Since 2005, Taylor has recorded the song of the pied butcherbird, an Australian songbird known for its unusually complex and beautiful singing, and used it to compose Absolute Bird: Concerto for Recorder and Orchestra, which was performed in 2017 by the Adelaide Symphony Orchestra. She co-composed with Jon Rose Bitter Springs Creek 2014, which featured butcherbird songs she recorded in the MacDonnell Ranges in 2014

In 2017, she produced a double album, Absolute Bird, which featured birdsong, cane toad, and other field recordings.

=== Academic research ===
According to the Sydney Morning Herald, Taylor "established that not only is it possible to identify individual birds by their calls but that those calls evolve over time." She has argued that birdsong is music; traditional musicology excludes anything not created by humans. Taylor argues that the song of the pied butcherbird, in addition to being a form of communication, has an aesthetic character, with technique and inventiveness similar to human compositions, and that along with behavioral evidence supports the conclusion that birds have an aesthetic sensibility which may be analogous to that of humans.

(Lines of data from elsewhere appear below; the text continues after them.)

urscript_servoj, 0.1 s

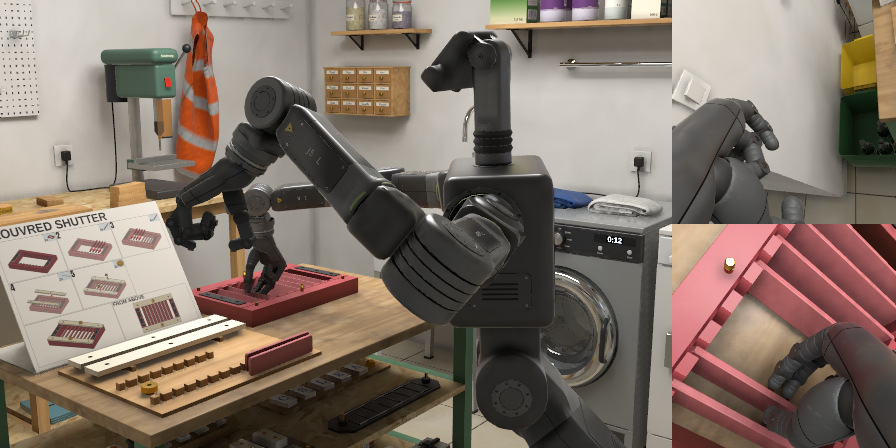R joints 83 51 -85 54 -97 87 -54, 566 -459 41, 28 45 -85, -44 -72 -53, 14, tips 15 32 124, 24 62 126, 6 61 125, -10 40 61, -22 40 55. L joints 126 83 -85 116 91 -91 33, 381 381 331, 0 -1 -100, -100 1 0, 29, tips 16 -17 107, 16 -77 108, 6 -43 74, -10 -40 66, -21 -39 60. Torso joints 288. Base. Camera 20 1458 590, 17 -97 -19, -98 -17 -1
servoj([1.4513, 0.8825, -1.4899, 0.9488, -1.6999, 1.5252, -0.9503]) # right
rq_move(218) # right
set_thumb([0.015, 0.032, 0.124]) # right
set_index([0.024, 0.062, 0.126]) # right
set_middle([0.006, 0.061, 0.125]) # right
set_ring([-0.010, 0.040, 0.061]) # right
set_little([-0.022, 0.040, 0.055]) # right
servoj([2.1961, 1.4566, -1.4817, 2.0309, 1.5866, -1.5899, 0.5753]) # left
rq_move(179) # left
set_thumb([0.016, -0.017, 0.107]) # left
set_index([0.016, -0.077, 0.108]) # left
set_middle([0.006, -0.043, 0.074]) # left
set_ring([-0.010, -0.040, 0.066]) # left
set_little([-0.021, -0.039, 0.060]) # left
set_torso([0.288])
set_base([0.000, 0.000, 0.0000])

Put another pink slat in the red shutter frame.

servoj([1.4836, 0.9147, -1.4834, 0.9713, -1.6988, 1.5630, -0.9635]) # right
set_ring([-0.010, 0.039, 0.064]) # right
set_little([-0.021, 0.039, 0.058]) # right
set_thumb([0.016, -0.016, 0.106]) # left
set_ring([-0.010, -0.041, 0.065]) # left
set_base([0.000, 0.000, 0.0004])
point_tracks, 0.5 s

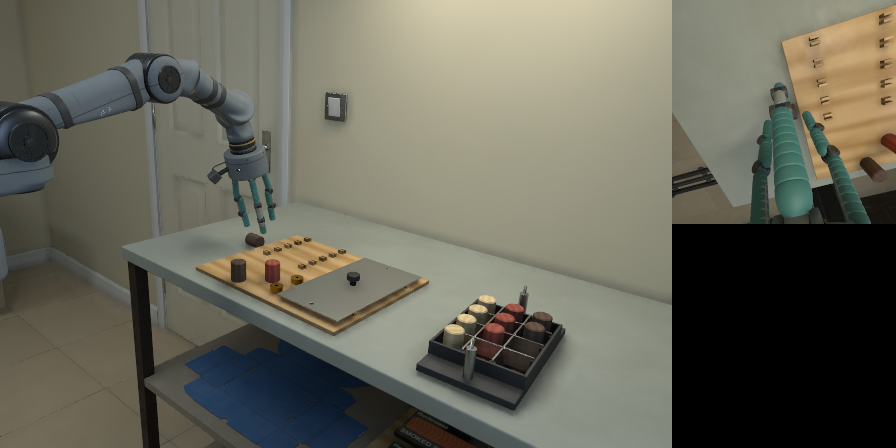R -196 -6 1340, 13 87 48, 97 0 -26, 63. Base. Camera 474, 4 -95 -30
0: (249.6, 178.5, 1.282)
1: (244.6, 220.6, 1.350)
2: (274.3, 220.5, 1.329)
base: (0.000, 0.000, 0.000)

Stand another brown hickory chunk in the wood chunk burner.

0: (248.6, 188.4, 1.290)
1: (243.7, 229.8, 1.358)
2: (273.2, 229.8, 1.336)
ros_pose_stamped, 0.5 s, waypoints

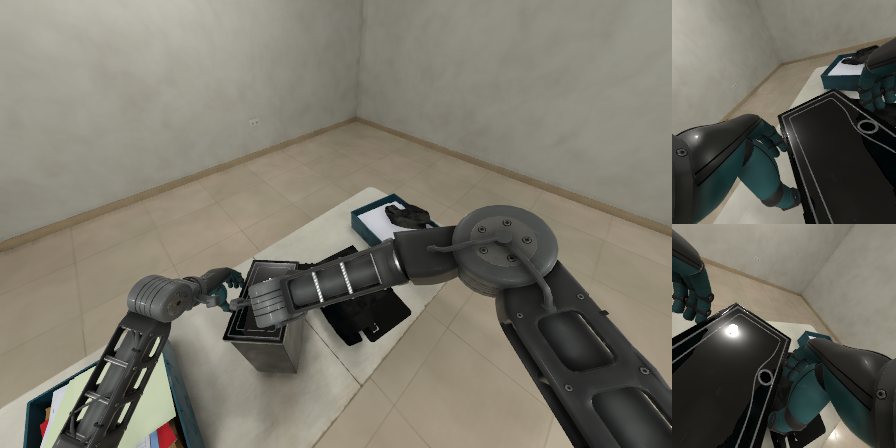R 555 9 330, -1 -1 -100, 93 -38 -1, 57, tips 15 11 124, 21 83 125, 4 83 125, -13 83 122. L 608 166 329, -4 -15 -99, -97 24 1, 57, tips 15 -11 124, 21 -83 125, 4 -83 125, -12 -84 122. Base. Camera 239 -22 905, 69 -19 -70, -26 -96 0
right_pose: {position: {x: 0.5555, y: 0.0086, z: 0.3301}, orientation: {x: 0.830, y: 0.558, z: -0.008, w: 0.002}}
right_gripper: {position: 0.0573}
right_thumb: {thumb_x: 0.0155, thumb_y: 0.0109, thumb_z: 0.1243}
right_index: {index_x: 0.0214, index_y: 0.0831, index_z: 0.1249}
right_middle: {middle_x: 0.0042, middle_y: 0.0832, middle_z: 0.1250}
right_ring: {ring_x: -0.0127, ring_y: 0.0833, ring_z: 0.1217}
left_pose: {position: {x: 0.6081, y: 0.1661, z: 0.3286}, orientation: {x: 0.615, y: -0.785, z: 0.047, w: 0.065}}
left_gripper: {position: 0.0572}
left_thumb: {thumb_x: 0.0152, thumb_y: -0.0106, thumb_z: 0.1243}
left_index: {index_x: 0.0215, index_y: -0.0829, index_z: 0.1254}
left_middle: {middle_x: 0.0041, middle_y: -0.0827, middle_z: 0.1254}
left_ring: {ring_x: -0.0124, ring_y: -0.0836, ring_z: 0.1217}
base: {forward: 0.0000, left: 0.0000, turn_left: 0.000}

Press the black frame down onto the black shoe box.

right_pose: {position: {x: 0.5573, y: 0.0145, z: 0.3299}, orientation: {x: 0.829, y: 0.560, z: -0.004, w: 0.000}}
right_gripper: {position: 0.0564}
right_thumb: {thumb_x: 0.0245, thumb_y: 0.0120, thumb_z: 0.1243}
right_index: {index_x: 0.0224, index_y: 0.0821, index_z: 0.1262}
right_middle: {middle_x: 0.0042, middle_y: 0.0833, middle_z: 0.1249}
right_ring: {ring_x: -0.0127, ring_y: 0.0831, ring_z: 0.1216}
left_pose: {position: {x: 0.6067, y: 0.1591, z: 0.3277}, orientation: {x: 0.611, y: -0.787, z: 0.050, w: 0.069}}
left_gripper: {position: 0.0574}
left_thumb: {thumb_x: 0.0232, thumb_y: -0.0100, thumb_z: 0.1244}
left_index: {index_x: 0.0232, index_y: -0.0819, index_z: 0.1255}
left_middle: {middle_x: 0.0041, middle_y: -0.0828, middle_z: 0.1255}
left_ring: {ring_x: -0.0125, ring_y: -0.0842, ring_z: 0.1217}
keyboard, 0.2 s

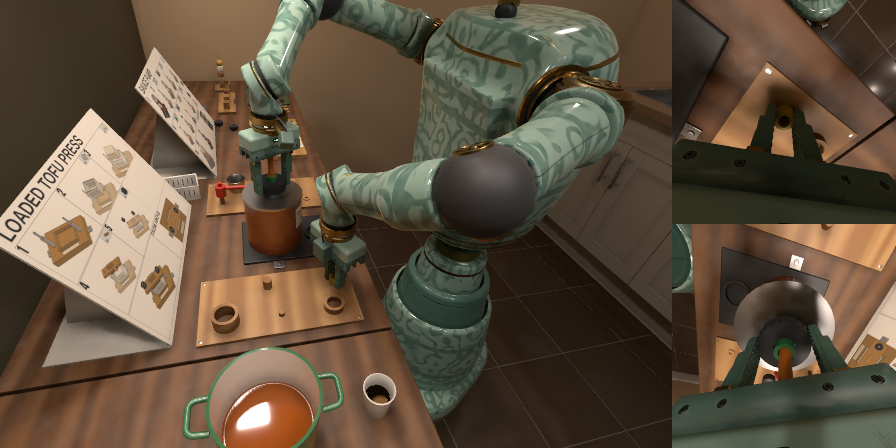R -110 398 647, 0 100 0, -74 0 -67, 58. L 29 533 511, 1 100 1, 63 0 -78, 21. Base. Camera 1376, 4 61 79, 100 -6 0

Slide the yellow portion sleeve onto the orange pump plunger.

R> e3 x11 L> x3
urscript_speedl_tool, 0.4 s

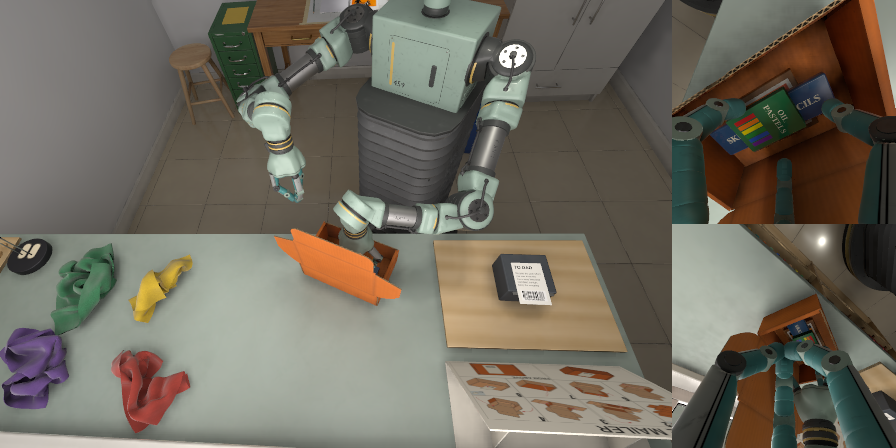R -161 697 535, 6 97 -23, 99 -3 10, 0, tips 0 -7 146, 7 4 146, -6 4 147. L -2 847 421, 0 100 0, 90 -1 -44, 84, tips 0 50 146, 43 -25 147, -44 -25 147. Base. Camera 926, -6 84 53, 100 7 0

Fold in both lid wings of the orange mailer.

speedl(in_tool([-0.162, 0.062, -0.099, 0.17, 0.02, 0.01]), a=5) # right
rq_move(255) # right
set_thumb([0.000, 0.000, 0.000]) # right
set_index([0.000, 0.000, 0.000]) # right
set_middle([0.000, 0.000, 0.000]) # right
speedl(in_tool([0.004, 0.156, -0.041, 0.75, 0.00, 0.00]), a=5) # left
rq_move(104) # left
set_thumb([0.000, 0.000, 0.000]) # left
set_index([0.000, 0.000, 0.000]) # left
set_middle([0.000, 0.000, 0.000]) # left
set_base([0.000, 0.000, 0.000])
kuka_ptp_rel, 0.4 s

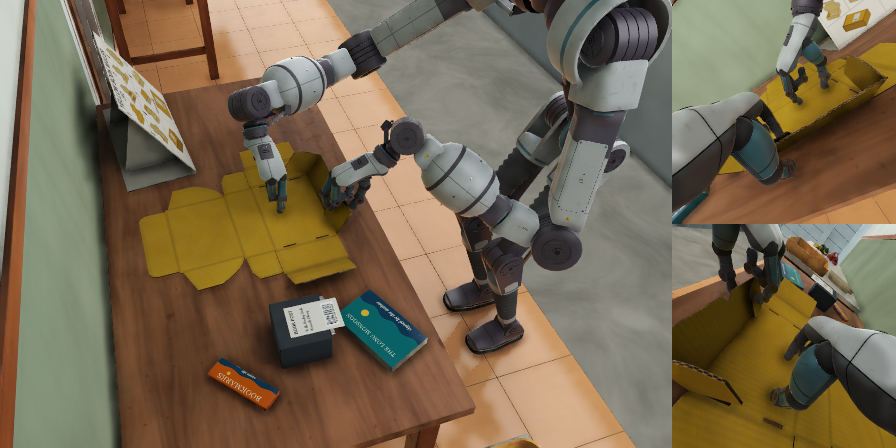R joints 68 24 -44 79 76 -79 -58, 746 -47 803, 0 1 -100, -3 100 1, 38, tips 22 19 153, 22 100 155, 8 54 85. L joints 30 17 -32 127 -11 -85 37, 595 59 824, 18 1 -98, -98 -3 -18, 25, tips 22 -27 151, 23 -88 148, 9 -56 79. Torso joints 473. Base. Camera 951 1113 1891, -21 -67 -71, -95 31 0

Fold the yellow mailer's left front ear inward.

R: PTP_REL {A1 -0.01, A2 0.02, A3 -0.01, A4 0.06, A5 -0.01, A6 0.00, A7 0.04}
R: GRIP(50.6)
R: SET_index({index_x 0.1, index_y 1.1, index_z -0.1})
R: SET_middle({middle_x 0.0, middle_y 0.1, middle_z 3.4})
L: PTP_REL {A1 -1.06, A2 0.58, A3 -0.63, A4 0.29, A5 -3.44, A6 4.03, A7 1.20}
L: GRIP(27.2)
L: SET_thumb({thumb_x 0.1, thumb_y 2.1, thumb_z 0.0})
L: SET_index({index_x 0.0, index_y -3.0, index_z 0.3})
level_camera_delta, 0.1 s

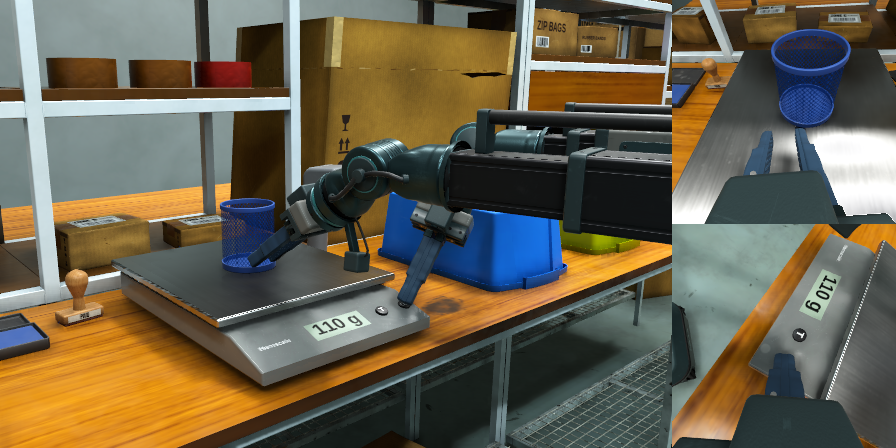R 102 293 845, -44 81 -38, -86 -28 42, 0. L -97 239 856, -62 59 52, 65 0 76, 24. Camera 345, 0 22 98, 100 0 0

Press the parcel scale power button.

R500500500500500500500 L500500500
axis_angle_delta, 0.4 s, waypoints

In 2019, Taylor was appointed an Australia Research Council Future Fellow at Macquarie University.

=== Books ===

- Is Birdsong Music? (2017). Indiana University Press. ISBN 978-0-253-02666-8

== Recognition ==
In 2025 Taylor and her partner, Jon Rose, were awarded the Richard Gill Award for Distinguished Services to Australian Music by the Australasian Performing Arts Association and the Australian Music Centre.

== Personal life ==
Taylor has lived in Sydney since 2002. She has both US and Australian citizenship. Her partner is Jon Rose.